¿Qué Están Aprendiendo Tus Hijos de Tí?

 

La gente me dice que a heredado comportamientos problemáticos, como la ansiedad de un padre de forma regular. A menudo no consideran que algunos de sus comportamientos realmente son aprendidos. A menudo no pensamos en el impacto que las actitudes y comportamientos de nuestros padres han tenido sobre nosotros o el impacto de nuestras propias actitudes y comportamientos en nuestros propios hijos.
El otro día, aprendí una valiosa lección sobre este tema y el maestro, fue mi hijo.

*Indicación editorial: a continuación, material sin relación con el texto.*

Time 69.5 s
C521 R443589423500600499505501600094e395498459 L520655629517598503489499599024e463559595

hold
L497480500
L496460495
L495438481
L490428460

Fue uno de esos días en los que sentía que todo me estaba saliendo mal. Esto incluía el hecho de que mi sobrino accidentalmente se llevo mis llaves con él, lo que significaba que estaba atrapado en casa en lugar de hacer todas las cosas que tenía que hacer. Mi sobrino no vive cerca tampoco y era hora pico, así que iba a tomar un tiempo para conseguirlos. Recuerdo que miré mi teléfono y me sentí frustrada. Di un gran suspiro. De repente escuché a mi hijo imitarme y dar el mismo suspiro exacto. Sin darme cuenta, mi hijo me estaba observando. El estaba aprendiendo a sentirse abrumado y frustrado de mi. Inmediatamente, pensé, “No quiero esto para mi hijo. Incluso si me siento frustrada, ese no es el ejemplo que quiero darle. Quiero que vea el ejemplo de una madre que puede afrontar lo que sea que se cruce en su camino. En ese momento, decidí practicar la gratitud. Por mi trabajo, sé que es lo mejor que puedes hacer cuando sientes que todo va mal. A veces, solo necesitas concentrarte en las cosas buenas que tienes en tu vida. Me senté con mi hijo, comencé a abrazarlo y besarlo y luego acaricié y besé a nuestro perro también. Pasé de sentirme realmente abrumada a elegir aceptar las cosas por lo que eran. Obviamente no estaba en control de varias situaciónes y el estar enojada no iba a ayudarme de ninguna manera. Lo mejor que podia hacer era recuperar el equilibrio, así que decidí estar agradecido. Elegí estar agradecida por el hecho de que en el gran esquema de las cosas, las cosas negativas que estaba experimentando eran cosas que podían remediarse o los problemas que tenían que ver con otra persona, no conmigo. Mi hijo estaba feliz y juguetón, mi perro meneaba la cola y me daba besos. En ese momento, pude volver a mi centro para poder disfrutar realmente el momento. Es sorprendente lo que un poco de conciencia puede hacer por ti.
La próxima vez que estés cerca de un niño o niños, toma conciencia de lo que podrías estar enseñandoles y si te das cuenta de que es algo que no es bueno, simplemente comienza a hacer ese cambio dentro de ti. De la misma manera que uno puede aprender a ser de cierta forma negativa, uno también puede cambiar de marcha y regresar a lo positivo.